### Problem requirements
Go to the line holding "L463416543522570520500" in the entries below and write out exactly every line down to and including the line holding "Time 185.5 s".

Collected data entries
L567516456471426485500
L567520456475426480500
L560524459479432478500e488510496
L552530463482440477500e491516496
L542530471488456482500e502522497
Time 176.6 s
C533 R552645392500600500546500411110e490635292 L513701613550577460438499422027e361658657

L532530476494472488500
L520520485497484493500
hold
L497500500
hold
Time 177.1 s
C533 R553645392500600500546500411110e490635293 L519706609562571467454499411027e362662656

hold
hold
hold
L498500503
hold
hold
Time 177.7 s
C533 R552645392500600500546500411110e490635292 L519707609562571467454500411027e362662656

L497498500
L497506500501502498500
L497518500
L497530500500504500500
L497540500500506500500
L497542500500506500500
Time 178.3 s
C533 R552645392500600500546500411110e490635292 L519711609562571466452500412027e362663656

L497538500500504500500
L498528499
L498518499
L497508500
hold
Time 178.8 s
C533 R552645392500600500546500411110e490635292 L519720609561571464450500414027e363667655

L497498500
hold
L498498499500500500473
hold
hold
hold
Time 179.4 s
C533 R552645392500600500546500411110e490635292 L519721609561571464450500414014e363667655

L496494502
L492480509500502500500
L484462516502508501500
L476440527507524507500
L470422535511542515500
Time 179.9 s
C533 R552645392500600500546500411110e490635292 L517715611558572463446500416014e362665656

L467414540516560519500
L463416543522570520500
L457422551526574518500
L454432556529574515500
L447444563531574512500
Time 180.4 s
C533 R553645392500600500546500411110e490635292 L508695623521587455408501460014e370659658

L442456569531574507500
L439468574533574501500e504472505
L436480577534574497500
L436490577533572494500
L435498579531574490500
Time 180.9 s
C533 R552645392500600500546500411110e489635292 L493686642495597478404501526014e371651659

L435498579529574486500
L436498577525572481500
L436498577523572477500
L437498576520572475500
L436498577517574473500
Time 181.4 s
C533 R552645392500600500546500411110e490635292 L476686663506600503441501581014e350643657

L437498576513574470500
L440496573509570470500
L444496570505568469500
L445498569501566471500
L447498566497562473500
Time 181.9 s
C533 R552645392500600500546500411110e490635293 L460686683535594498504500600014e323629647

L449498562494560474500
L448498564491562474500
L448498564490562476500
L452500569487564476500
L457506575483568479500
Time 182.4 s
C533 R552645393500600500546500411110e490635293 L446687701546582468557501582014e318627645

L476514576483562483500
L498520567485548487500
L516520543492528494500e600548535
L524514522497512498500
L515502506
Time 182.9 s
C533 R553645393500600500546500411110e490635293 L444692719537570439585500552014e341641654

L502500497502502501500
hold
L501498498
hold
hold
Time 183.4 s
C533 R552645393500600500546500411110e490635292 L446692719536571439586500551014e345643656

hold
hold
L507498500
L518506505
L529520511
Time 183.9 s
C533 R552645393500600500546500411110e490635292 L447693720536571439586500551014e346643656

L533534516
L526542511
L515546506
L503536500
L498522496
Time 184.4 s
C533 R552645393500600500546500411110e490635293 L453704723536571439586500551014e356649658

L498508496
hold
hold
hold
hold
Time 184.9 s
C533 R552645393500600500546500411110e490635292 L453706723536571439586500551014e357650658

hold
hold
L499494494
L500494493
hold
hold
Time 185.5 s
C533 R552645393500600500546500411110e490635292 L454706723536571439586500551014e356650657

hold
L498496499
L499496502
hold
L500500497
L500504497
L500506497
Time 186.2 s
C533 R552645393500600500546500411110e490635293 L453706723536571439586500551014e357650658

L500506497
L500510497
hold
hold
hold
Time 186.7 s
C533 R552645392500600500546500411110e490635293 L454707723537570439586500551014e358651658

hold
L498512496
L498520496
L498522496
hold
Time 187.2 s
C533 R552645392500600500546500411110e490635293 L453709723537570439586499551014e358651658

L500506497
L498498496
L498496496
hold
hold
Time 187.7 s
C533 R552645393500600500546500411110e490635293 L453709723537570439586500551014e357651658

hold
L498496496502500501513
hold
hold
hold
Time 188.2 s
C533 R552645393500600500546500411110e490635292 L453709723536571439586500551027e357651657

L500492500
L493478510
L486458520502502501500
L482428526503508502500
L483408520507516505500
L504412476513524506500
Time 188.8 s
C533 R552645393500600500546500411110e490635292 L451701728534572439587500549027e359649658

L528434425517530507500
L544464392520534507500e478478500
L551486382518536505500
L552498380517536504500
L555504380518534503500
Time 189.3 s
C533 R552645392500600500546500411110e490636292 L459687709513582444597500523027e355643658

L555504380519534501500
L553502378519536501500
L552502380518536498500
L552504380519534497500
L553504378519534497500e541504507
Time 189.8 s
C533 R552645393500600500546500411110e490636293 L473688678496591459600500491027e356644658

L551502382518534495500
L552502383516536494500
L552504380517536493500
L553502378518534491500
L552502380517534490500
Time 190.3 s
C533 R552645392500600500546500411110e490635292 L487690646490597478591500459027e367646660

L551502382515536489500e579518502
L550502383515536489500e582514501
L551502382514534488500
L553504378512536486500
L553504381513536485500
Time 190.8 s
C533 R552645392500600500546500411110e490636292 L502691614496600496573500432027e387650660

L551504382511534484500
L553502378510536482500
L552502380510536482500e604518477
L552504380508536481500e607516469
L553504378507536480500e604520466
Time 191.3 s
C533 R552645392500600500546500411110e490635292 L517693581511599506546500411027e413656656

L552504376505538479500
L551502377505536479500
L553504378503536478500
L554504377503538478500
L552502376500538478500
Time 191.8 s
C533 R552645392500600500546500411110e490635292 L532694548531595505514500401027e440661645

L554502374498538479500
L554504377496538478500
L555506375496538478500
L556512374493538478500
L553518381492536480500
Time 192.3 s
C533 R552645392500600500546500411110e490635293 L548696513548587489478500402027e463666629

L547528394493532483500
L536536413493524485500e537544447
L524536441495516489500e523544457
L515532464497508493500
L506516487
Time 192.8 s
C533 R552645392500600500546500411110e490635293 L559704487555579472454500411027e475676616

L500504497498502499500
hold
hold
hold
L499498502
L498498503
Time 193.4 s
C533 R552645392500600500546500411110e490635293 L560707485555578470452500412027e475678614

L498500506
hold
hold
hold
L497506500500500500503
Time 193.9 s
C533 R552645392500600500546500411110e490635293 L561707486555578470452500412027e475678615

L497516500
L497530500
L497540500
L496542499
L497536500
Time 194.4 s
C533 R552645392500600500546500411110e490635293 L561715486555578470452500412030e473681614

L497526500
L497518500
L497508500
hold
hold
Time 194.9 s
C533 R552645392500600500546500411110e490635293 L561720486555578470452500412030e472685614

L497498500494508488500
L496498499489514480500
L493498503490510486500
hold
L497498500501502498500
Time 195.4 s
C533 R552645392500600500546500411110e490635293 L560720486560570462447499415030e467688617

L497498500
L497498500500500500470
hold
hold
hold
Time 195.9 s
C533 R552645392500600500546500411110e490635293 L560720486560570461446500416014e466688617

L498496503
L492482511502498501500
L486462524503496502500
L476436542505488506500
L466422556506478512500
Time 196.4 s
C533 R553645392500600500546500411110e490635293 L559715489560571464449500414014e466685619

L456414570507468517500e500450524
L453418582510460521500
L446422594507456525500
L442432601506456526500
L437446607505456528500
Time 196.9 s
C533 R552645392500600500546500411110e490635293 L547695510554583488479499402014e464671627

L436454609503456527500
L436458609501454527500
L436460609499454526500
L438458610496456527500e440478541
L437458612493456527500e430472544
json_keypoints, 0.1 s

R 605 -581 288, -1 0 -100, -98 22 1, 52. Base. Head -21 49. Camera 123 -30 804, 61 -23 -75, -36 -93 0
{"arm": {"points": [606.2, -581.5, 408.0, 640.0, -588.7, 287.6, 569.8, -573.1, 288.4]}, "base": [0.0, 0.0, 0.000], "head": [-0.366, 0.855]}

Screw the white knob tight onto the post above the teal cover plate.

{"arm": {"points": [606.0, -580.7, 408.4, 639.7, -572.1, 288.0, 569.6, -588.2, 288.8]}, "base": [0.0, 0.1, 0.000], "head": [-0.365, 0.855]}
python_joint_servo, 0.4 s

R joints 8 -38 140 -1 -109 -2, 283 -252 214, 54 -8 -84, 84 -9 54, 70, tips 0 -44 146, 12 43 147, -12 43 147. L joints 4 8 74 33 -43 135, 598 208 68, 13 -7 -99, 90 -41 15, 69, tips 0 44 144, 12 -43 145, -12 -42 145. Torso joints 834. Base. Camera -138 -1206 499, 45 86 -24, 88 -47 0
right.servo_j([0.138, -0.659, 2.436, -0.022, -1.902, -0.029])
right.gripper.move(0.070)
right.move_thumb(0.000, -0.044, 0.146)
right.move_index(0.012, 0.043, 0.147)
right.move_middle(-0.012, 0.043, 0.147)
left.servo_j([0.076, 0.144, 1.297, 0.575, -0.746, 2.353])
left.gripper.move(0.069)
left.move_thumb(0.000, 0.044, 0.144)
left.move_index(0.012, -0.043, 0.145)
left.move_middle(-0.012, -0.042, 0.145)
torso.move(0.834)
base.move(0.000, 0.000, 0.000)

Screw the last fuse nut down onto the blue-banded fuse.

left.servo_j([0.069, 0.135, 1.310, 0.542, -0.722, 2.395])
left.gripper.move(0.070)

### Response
L463416543522570520500
L457422551526574518500
L454432556529574515500
L447444563531574512500
Time 180.4 s
C533 R553645392500600500546500411110e490635292 L508695623521587455408501460014e370659658

L442456569531574507500
L439468574533574501500e504472505
L436480577534574497500
L436490577533572494500
L435498579531574490500
Time 180.9 s
C533 R552645392500600500546500411110e489635292 L493686642495597478404501526014e371651659

L435498579529574486500
L436498577525572481500
L436498577523572477500
L437498576520572475500
L436498577517574473500
Time 181.4 s
C533 R552645392500600500546500411110e490635292 L476686663506600503441501581014e350643657

L437498576513574470500
L440496573509570470500
L444496570505568469500
L445498569501566471500
L447498566497562473500
Time 181.9 s
C533 R552645392500600500546500411110e490635293 L460686683535594498504500600014e323629647

L449498562494560474500
L448498564491562474500
L448498564490562476500
L452500569487564476500
L457506575483568479500
Time 182.4 s
C533 R552645393500600500546500411110e490635293 L446687701546582468557501582014e318627645

L476514576483562483500
L498520567485548487500
L516520543492528494500e600548535
L524514522497512498500
L515502506
Time 182.9 s
C533 R553645393500600500546500411110e490635293 L444692719537570439585500552014e341641654

L502500497502502501500
hold
L501498498
hold
hold
Time 183.4 s
C533 R552645393500600500546500411110e490635292 L446692719536571439586500551014e345643656

hold
hold
L507498500
L518506505
L529520511
Time 183.9 s
C533 R552645393500600500546500411110e490635292 L447693720536571439586500551014e346643656

L533534516
L526542511
L515546506
L503536500
L498522496
Time 184.4 s
C533 R552645393500600500546500411110e490635293 L453704723536571439586500551014e356649658

L498508496
hold
hold
hold
hold
Time 184.9 s
C533 R552645393500600500546500411110e490635292 L453706723536571439586500551014e357650658

hold
hold
L499494494
L500494493
hold
hold
Time 185.5 s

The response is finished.